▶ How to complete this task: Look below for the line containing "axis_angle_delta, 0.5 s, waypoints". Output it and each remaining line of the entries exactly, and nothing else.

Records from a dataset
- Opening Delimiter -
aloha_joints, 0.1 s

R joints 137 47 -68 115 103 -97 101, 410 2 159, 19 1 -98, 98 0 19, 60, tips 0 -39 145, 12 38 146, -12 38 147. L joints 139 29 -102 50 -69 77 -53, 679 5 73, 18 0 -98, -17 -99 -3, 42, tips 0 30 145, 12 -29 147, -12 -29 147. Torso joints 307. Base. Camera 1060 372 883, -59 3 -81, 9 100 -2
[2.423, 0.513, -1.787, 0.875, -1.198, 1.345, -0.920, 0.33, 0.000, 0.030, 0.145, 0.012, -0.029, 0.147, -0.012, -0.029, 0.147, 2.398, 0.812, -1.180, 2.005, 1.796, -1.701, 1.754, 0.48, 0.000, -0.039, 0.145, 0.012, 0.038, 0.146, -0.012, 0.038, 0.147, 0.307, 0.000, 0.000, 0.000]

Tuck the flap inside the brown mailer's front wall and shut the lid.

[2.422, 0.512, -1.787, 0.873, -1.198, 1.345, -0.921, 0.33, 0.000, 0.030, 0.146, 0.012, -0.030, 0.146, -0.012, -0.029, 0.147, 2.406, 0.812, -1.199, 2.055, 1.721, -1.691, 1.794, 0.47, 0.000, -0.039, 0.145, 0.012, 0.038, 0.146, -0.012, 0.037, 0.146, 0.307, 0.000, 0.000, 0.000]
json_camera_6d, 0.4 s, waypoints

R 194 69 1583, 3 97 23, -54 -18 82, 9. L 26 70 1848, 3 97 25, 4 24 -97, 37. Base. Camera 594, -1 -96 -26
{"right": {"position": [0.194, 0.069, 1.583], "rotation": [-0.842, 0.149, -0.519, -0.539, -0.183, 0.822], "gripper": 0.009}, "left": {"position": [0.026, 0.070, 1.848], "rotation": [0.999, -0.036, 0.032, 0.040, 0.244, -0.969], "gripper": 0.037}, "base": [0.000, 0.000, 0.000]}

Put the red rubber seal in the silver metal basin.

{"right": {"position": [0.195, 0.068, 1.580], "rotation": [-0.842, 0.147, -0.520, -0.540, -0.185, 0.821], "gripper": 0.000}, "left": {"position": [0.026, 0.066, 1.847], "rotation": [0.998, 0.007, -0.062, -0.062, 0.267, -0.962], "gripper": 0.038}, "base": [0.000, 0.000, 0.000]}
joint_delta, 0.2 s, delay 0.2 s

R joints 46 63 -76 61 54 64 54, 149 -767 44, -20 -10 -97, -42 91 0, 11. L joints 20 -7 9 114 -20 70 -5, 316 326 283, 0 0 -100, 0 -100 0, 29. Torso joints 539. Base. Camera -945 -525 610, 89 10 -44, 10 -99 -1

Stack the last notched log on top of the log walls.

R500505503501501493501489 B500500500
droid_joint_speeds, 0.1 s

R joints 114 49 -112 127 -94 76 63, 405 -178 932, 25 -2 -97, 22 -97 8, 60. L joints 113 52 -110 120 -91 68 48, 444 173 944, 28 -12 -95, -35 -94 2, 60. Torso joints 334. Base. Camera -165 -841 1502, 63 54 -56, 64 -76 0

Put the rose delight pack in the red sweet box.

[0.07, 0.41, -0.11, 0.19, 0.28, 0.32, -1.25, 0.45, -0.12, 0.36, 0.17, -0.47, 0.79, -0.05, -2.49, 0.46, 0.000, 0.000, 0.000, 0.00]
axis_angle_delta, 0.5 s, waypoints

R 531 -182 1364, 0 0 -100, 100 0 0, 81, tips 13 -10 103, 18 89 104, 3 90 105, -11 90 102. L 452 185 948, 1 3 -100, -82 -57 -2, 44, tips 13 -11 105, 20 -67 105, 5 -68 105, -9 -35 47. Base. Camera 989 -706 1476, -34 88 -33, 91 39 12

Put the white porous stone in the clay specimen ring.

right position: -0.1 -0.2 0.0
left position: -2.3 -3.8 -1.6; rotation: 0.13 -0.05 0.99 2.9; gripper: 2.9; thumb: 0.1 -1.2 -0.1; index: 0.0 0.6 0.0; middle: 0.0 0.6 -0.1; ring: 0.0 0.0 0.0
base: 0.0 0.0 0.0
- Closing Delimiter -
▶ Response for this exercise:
axis_angle_delta, 0.5 s, waypoints

R 531 -182 1364, 0 0 -100, 100 0 0, 81, tips 13 -10 103, 18 89 104, 3 90 105, -11 90 102. L 452 185 948, 1 3 -100, -82 -57 -2, 44, tips 13 -11 105, 20 -67 105, 5 -68 105, -9 -35 47. Base. Camera 989 -706 1476, -34 88 -33, 91 39 12

Put the white porous stone in the clay specimen ring.

right position: -0.1 -0.2 0.0
left position: -2.3 -3.8 -1.6; rotation: 0.13 -0.05 0.99 2.9; gripper: 2.9; thumb: 0.1 -1.2 -0.1; index: 0.0 0.6 0.0; middle: 0.0 0.6 -0.1; ring: 0.0 0.0 0.0
base: 0.0 0.0 0.0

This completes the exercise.